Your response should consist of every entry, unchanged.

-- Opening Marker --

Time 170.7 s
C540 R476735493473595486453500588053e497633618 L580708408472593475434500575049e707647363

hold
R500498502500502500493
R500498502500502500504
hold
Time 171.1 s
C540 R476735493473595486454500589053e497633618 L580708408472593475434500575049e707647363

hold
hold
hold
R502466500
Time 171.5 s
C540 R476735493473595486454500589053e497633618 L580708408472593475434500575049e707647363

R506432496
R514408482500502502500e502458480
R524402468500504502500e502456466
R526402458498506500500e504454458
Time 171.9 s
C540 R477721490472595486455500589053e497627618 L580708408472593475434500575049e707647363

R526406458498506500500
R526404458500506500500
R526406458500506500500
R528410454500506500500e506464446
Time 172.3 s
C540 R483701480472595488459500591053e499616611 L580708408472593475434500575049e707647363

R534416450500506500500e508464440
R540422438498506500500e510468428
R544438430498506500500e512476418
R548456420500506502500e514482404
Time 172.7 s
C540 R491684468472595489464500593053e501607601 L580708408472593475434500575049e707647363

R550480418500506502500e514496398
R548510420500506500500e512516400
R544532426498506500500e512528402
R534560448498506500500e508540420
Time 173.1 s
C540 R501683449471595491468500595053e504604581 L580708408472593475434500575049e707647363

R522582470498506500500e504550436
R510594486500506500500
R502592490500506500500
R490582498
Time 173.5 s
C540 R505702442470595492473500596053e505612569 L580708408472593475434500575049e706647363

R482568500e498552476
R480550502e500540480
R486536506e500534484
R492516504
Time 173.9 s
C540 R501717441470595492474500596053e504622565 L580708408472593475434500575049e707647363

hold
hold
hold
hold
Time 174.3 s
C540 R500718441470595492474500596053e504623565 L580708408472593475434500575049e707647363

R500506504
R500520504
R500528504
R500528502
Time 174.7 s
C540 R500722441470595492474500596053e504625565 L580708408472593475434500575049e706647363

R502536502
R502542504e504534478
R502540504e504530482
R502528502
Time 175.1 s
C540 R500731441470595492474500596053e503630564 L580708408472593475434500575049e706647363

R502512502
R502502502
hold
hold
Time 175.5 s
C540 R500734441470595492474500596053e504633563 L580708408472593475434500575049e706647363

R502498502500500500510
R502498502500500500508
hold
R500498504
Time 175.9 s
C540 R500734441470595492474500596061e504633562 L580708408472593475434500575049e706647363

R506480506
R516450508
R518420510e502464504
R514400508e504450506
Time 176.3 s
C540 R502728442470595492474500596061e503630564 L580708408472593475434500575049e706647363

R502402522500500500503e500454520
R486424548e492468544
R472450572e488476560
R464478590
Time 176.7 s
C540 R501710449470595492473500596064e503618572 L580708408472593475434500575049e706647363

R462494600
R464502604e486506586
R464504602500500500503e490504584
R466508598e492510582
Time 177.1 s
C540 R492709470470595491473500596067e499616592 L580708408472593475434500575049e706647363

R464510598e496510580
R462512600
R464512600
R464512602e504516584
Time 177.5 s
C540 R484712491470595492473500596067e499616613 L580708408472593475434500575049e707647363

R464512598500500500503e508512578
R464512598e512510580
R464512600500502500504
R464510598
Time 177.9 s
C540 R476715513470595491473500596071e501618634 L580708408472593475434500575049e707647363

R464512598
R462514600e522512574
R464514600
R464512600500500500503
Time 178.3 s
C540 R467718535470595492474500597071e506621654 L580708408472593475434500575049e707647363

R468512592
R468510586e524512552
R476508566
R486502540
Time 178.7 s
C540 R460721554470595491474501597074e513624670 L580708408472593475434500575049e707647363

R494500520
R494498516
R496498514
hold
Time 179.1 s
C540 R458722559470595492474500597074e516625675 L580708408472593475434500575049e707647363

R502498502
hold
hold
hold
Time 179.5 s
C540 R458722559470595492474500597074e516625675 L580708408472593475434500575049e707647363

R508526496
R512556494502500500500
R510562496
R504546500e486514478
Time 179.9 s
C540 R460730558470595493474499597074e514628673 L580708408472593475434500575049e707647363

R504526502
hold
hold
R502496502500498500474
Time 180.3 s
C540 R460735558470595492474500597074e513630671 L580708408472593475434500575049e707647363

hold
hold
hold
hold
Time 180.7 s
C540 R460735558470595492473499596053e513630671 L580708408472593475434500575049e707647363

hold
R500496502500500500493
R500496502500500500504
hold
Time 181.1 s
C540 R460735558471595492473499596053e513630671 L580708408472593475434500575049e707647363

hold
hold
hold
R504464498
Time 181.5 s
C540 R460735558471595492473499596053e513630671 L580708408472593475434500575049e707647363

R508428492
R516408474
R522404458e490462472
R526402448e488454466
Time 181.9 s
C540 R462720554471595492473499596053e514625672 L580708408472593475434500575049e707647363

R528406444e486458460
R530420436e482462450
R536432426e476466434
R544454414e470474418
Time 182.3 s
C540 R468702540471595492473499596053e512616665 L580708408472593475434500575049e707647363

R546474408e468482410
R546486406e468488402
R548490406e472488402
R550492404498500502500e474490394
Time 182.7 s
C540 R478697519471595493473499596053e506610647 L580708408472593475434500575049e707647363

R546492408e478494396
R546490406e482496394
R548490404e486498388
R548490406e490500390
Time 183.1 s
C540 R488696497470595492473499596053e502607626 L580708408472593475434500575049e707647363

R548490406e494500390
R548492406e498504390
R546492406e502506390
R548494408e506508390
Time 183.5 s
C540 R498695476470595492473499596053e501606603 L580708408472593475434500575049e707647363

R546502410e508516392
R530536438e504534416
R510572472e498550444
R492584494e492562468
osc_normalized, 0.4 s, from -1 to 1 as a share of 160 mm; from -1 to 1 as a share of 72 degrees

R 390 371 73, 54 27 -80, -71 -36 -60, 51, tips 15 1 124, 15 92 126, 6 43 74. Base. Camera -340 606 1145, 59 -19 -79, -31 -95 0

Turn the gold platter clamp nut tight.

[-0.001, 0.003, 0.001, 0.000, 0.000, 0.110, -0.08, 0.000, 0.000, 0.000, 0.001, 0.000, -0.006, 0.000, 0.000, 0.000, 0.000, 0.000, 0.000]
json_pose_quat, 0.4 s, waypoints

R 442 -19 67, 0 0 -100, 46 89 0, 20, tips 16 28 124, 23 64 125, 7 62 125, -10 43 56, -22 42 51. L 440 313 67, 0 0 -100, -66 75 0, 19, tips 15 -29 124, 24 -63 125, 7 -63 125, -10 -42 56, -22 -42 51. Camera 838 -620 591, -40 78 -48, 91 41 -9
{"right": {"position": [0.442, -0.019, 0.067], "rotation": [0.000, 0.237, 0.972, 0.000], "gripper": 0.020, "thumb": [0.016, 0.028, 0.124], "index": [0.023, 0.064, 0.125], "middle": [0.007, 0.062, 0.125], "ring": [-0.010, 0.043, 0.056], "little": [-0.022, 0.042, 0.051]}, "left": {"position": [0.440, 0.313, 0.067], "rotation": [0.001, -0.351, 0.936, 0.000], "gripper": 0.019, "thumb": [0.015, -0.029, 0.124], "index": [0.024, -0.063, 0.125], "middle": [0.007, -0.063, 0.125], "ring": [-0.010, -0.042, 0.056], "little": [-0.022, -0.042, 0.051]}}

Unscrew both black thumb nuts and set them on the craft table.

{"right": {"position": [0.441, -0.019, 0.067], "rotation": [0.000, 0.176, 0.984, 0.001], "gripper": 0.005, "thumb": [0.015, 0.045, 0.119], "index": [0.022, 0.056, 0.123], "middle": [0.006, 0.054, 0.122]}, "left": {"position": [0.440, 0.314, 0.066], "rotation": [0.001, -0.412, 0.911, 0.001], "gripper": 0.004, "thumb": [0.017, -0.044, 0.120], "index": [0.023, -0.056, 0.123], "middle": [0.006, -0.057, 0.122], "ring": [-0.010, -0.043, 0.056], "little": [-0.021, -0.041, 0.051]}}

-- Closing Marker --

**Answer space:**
Time 170.7 s
C540 R476735493473595486453500588053e497633618 L580708408472593475434500575049e707647363

hold
R500498502500502500493
R500498502500502500504
hold
Time 171.1 s
C540 R476735493473595486454500589053e497633618 L580708408472593475434500575049e707647363

hold
hold
hold
R502466500
Time 171.5 s
C540 R476735493473595486454500589053e497633618 L580708408472593475434500575049e707647363

R506432496
R514408482500502502500e502458480
R524402468500504502500e502456466
R526402458498506500500e504454458
Time 171.9 s
C540 R477721490472595486455500589053e497627618 L580708408472593475434500575049e707647363

R526406458498506500500
R526404458500506500500
R526406458500506500500
R528410454500506500500e506464446
Time 172.3 s
C540 R483701480472595488459500591053e499616611 L580708408472593475434500575049e707647363

R534416450500506500500e508464440
R540422438498506500500e510468428
R544438430498506500500e512476418
R548456420500506502500e514482404
Time 172.7 s
C540 R491684468472595489464500593053e501607601 L580708408472593475434500575049e707647363

R550480418500506502500e514496398
R548510420500506500500e512516400
R544532426498506500500e512528402
R534560448498506500500e508540420
Time 173.1 s
C540 R501683449471595491468500595053e504604581 L580708408472593475434500575049e707647363

R522582470498506500500e504550436
R510594486500506500500
R502592490500506500500
R490582498
Time 173.5 s
C540 R505702442470595492473500596053e505612569 L580708408472593475434500575049e706647363

R482568500e498552476
R480550502e500540480
R486536506e500534484
R492516504
Time 173.9 s
C540 R501717441470595492474500596053e504622565 L580708408472593475434500575049e707647363

hold
hold
hold
hold
Time 174.3 s
C540 R500718441470595492474500596053e504623565 L580708408472593475434500575049e707647363

R500506504
R500520504
R500528504
R500528502
Time 174.7 s
C540 R500722441470595492474500596053e504625565 L580708408472593475434500575049e706647363

R502536502
R502542504e504534478
R502540504e504530482
R502528502
Time 175.1 s
C540 R500731441470595492474500596053e503630564 L580708408472593475434500575049e706647363

R502512502
R502502502
hold
hold
Time 175.5 s
C540 R500734441470595492474500596053e504633563 L580708408472593475434500575049e706647363

R502498502500500500510
R502498502500500500508
hold
R500498504
Time 175.9 s
C540 R500734441470595492474500596061e504633562 L580708408472593475434500575049e706647363

R506480506
R516450508
R518420510e502464504
R514400508e504450506
Time 176.3 s
C540 R502728442470595492474500596061e503630564 L580708408472593475434500575049e706647363

R502402522500500500503e500454520
R486424548e492468544
R472450572e488476560
R464478590
Time 176.7 s
C540 R501710449470595492473500596064e503618572 L580708408472593475434500575049e706647363

R462494600
R464502604e486506586
R464504602500500500503e490504584
R466508598e492510582
Time 177.1 s
C540 R492709470470595491473500596067e499616592 L580708408472593475434500575049e706647363

R464510598e496510580
R462512600
R464512600
R464512602e504516584
Time 177.5 s
C540 R484712491470595492473500596067e499616613 L580708408472593475434500575049e707647363

R464512598500500500503e508512578
R464512598e512510580
R464512600500502500504
R464510598
Time 177.9 s
C540 R476715513470595491473500596071e501618634 L580708408472593475434500575049e707647363

R464512598
R462514600e522512574
R464514600
R464512600500500500503
Time 178.3 s
C540 R467718535470595492474500597071e506621654 L580708408472593475434500575049e707647363

R468512592
R468510586e524512552
R476508566
R486502540
Time 178.7 s
C540 R460721554470595491474501597074e513624670 L580708408472593475434500575049e707647363

R494500520
R494498516
R496498514
hold
Time 179.1 s
C540 R458722559470595492474500597074e516625675 L580708408472593475434500575049e707647363

R502498502
hold
hold
hold
Time 179.5 s
C540 R458722559470595492474500597074e516625675 L580708408472593475434500575049e707647363

R508526496
R512556494502500500500
R510562496
R504546500e486514478
Time 179.9 s
C540 R460730558470595493474499597074e514628673 L580708408472593475434500575049e707647363

R504526502
hold
hold
R502496502500498500474
Time 180.3 s
C540 R460735558470595492474500597074e513630671 L580708408472593475434500575049e707647363

hold
hold
hold
hold
Time 180.7 s
C540 R460735558470595492473499596053e513630671 L580708408472593475434500575049e707647363

hold
R500496502500500500493
R500496502500500500504
hold
Time 181.1 s
C540 R460735558471595492473499596053e513630671 L580708408472593475434500575049e707647363

hold
hold
hold
R504464498
Time 181.5 s
C540 R460735558471595492473499596053e513630671 L580708408472593475434500575049e707647363

R508428492
R516408474
R522404458e490462472
R526402448e488454466
Time 181.9 s
C540 R462720554471595492473499596053e514625672 L580708408472593475434500575049e707647363

R528406444e486458460
R530420436e482462450
R536432426e476466434
R544454414e470474418
Time 182.3 s
C540 R468702540471595492473499596053e512616665 L580708408472593475434500575049e707647363

R546474408e468482410
R546486406e468488402
R548490406e472488402
R550492404498500502500e474490394
Time 182.7 s
C540 R478697519471595493473499596053e506610647 L580708408472593475434500575049e707647363

R546492408e478494396
R546490406e482496394
R548490404e486498388
R548490406e490500390
Time 183.1 s
C540 R488696497470595492473499596053e502607626 L580708408472593475434500575049e707647363

R548490406e494500390
R548492406e498504390
R546492406e502506390
R548494408e506508390
Time 183.5 s
C540 R498695476470595492473499596053e501606603 L580708408472593475434500575049e707647363

R546502410e508516392
R530536438e504534416
R510572472e498550444
R492584494e492562468
osc_normalized, 0.4 s, from -1 to 1 as a share of 160 mm; from -1 to 1 as a share of 72 degrees

R 390 371 73, 54 27 -80, -71 -36 -60, 51, tips 15 1 124, 15 92 126, 6 43 74. Base. Camera -340 606 1145, 59 -19 -79, -31 -95 0

Turn the gold platter clamp nut tight.

[-0.001, 0.003, 0.001, 0.000, 0.000, 0.110, -0.08, 0.000, 0.000, 0.000, 0.001, 0.000, -0.006, 0.000, 0.000, 0.000, 0.000, 0.000, 0.000]
json_pose_quat, 0.4 s, waypoints

R 442 -19 67, 0 0 -100, 46 89 0, 20, tips 16 28 124, 23 64 125, 7 62 125, -10 43 56, -22 42 51. L 440 313 67, 0 0 -100, -66 75 0, 19, tips 15 -29 124, 24 -63 125, 7 -63 125, -10 -42 56, -22 -42 51. Camera 838 -620 591, -40 78 -48, 91 41 -9
{"right": {"position": [0.442, -0.019, 0.067], "rotation": [0.000, 0.237, 0.972, 0.000], "gripper": 0.020, "thumb": [0.016, 0.028, 0.124], "index": [0.023, 0.064, 0.125], "middle": [0.007, 0.062, 0.125], "ring": [-0.010, 0.043, 0.056], "little": [-0.022, 0.042, 0.051]}, "left": {"position": [0.440, 0.313, 0.067], "rotation": [0.001, -0.351, 0.936, 0.000], "gripper": 0.019, "thumb": [0.015, -0.029, 0.124], "index": [0.024, -0.063, 0.125], "middle": [0.007, -0.063, 0.125], "ring": [-0.010, -0.042, 0.056], "little": [-0.022, -0.042, 0.051]}}

Unscrew both black thumb nuts and set them on the craft table.

{"right": {"position": [0.441, -0.019, 0.067], "rotation": [0.000, 0.176, 0.984, 0.001], "gripper": 0.005, "thumb": [0.015, 0.045, 0.119], "index": [0.022, 0.056, 0.123], "middle": [0.006, 0.054, 0.122]}, "left": {"position": [0.440, 0.314, 0.066], "rotation": [0.001, -0.412, 0.911, 0.001], "gripper": 0.004, "thumb": [0.017, -0.044, 0.120], "index": [0.023, -0.056, 0.123], "middle": [0.006, -0.057, 0.122], "ring": [-0.010, -0.043, 0.056], "little": [-0.021, -0.041, 0.051]}}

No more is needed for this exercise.